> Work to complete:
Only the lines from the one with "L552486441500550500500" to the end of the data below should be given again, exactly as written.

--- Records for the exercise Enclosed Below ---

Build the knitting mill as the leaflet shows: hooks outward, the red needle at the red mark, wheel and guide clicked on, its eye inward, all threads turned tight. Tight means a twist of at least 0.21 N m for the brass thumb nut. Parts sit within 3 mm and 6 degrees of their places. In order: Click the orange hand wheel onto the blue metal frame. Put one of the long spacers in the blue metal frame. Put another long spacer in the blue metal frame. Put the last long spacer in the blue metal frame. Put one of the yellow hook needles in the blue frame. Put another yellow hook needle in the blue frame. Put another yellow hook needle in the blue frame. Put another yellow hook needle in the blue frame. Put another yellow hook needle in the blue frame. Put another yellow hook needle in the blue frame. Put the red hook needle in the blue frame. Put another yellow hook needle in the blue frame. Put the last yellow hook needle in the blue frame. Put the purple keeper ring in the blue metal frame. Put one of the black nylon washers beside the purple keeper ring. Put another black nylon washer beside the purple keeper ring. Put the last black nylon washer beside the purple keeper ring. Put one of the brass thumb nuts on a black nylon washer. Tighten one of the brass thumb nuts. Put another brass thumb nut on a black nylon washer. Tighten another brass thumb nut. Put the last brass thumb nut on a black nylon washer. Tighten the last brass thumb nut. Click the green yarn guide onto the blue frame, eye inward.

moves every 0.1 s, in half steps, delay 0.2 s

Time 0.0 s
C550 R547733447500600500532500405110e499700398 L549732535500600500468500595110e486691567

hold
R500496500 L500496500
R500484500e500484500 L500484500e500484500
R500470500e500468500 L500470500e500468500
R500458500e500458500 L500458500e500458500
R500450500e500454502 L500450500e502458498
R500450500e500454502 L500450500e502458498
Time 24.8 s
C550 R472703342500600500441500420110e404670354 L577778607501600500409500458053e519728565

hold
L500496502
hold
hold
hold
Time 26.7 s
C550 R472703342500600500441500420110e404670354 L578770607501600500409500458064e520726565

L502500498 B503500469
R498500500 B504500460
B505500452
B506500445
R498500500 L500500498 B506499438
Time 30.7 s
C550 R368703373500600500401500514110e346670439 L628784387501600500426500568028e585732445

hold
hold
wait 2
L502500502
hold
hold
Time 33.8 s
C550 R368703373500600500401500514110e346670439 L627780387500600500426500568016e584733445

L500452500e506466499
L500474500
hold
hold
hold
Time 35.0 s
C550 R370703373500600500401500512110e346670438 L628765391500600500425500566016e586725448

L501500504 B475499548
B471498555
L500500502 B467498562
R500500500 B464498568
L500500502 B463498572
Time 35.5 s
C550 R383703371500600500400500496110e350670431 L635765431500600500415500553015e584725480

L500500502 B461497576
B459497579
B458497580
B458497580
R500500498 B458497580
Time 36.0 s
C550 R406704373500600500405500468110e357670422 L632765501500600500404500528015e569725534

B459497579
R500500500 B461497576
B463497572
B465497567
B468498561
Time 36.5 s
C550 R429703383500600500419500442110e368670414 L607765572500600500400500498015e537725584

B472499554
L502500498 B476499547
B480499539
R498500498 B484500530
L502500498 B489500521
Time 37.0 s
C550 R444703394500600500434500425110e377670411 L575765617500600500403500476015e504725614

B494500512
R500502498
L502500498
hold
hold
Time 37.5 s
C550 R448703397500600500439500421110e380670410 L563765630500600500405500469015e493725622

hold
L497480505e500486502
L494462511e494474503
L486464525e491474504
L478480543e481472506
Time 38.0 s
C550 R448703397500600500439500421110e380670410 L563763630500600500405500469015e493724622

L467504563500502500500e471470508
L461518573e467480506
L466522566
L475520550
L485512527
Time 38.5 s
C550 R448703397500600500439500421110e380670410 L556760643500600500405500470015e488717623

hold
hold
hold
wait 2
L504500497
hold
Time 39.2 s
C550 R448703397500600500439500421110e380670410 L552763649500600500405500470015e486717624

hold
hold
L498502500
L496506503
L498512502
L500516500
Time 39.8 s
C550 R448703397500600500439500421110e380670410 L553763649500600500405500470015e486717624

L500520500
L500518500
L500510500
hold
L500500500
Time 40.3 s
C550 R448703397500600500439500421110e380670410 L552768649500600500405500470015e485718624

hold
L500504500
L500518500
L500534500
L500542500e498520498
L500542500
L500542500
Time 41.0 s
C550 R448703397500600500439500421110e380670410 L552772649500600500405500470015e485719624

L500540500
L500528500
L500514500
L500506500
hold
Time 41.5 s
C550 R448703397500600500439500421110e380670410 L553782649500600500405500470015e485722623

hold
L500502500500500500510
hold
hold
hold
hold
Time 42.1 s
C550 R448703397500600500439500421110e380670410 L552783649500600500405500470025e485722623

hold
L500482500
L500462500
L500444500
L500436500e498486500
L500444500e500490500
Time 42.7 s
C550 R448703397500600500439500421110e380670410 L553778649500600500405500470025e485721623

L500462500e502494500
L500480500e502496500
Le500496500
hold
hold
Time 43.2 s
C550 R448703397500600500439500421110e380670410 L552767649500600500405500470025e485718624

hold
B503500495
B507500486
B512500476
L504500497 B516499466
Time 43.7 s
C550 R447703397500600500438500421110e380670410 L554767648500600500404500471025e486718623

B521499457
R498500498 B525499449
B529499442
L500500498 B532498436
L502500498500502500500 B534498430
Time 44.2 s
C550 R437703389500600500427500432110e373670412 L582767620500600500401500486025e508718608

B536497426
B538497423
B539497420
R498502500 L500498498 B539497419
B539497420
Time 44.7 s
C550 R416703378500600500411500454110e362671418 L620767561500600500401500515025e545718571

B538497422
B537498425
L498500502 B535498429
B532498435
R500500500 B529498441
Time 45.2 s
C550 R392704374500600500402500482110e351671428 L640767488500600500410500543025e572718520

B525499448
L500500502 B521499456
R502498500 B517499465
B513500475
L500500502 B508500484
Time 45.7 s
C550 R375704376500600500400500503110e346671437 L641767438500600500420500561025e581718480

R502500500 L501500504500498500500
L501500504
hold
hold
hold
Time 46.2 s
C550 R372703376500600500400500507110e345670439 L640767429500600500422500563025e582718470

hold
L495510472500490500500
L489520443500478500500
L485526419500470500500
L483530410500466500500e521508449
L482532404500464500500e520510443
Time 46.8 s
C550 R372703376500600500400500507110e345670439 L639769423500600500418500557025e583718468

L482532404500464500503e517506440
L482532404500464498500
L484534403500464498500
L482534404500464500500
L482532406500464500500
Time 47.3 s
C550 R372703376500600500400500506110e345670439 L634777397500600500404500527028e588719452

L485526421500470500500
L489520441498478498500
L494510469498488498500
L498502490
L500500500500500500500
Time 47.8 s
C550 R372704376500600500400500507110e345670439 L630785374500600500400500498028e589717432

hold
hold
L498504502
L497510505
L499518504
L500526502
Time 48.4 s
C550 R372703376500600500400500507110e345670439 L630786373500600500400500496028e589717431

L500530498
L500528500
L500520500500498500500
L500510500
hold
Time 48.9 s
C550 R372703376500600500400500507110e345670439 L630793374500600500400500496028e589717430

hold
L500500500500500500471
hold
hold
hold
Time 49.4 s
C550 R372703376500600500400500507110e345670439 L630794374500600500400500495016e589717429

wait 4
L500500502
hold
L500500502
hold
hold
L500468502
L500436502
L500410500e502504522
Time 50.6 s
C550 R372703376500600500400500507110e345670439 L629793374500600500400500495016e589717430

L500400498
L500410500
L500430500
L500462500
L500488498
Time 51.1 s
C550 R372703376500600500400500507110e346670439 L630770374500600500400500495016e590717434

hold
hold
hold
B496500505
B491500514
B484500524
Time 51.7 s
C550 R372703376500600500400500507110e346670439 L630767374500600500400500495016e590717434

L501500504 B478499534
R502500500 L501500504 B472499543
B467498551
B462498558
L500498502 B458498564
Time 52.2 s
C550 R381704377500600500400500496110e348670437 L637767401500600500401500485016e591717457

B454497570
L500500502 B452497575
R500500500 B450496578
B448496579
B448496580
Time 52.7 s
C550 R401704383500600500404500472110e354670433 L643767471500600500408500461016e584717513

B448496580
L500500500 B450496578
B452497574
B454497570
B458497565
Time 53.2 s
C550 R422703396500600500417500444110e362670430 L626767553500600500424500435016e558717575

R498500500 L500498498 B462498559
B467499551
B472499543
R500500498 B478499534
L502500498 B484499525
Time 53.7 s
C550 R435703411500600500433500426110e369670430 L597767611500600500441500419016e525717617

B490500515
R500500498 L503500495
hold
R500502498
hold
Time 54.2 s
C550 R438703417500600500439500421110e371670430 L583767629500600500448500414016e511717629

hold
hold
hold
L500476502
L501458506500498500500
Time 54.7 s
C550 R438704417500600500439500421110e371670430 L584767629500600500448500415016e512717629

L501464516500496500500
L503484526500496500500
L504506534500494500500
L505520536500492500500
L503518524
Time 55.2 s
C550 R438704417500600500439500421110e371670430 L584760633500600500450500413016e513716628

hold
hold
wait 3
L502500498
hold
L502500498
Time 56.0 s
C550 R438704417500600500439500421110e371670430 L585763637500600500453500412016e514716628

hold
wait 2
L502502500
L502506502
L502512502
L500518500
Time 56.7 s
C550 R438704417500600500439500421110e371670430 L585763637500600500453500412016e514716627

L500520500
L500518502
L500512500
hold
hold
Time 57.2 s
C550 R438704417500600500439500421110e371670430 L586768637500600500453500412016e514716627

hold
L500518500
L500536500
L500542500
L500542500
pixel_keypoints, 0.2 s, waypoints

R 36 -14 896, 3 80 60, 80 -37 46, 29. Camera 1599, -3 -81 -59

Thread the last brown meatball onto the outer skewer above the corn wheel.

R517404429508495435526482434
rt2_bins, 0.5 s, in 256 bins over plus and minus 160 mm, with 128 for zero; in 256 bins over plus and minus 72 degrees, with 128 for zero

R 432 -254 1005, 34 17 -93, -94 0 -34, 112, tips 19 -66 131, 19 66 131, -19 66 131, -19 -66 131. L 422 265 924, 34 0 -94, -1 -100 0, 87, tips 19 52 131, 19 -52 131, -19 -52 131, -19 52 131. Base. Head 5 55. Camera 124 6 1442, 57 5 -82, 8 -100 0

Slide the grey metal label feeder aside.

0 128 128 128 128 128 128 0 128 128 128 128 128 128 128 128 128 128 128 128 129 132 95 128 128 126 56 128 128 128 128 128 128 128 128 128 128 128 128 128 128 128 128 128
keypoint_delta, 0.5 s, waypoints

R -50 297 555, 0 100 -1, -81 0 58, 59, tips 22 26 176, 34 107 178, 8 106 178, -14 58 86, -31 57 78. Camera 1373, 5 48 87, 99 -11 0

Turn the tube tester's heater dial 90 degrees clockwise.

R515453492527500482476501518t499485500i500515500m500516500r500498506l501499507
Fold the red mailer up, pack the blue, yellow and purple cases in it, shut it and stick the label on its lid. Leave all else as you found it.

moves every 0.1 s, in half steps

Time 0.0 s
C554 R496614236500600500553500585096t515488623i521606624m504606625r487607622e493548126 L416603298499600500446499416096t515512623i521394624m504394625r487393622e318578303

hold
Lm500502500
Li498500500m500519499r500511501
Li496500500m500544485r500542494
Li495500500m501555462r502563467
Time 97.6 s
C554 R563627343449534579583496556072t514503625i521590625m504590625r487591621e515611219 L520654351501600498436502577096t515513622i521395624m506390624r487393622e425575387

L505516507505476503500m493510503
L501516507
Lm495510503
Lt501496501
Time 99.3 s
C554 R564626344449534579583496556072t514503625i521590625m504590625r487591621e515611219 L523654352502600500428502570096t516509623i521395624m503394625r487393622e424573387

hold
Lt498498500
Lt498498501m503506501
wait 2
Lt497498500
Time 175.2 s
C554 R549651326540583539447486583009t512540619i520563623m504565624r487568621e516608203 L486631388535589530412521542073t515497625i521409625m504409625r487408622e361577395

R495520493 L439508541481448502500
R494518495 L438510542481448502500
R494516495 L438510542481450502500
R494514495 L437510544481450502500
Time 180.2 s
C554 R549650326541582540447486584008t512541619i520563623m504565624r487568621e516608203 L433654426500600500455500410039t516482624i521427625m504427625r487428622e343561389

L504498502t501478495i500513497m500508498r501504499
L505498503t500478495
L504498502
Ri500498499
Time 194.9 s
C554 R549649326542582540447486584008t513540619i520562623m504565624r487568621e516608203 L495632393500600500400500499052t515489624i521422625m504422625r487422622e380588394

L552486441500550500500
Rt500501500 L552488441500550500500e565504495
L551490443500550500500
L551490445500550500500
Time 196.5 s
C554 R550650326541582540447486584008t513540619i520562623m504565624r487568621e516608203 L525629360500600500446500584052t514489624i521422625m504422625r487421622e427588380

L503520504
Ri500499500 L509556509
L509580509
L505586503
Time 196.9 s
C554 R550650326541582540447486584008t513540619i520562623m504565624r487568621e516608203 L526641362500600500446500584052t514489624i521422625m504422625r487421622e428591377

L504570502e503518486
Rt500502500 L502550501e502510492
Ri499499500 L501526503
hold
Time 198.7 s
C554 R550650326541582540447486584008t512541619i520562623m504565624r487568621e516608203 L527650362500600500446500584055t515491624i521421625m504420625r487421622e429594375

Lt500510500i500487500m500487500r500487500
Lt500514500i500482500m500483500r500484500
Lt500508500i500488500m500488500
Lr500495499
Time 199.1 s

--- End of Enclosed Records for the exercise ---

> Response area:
L552486441500550500500
Rt500501500 L552488441500550500500e565504495
L551490443500550500500
L551490445500550500500
Time 196.5 s
C554 R550650326541582540447486584008t513540619i520562623m504565624r487568621e516608203 L525629360500600500446500584052t514489624i521422625m504422625r487421622e427588380

L503520504
Ri500499500 L509556509
L509580509
L505586503
Time 196.9 s
C554 R550650326541582540447486584008t513540619i520562623m504565624r487568621e516608203 L526641362500600500446500584052t514489624i521422625m504422625r487421622e428591377

L504570502e503518486
Rt500502500 L502550501e502510492
Ri499499500 L501526503
hold
Time 198.7 s
C554 R550650326541582540447486584008t512541619i520562623m504565624r487568621e516608203 L527650362500600500446500584055t515491624i521421625m504420625r487421622e429594375

Lt500510500i500487500m500487500r500487500
Lt500514500i500482500m500483500r500484500
Lt500508500i500488500m500488500
Lr500495499
Time 199.1 s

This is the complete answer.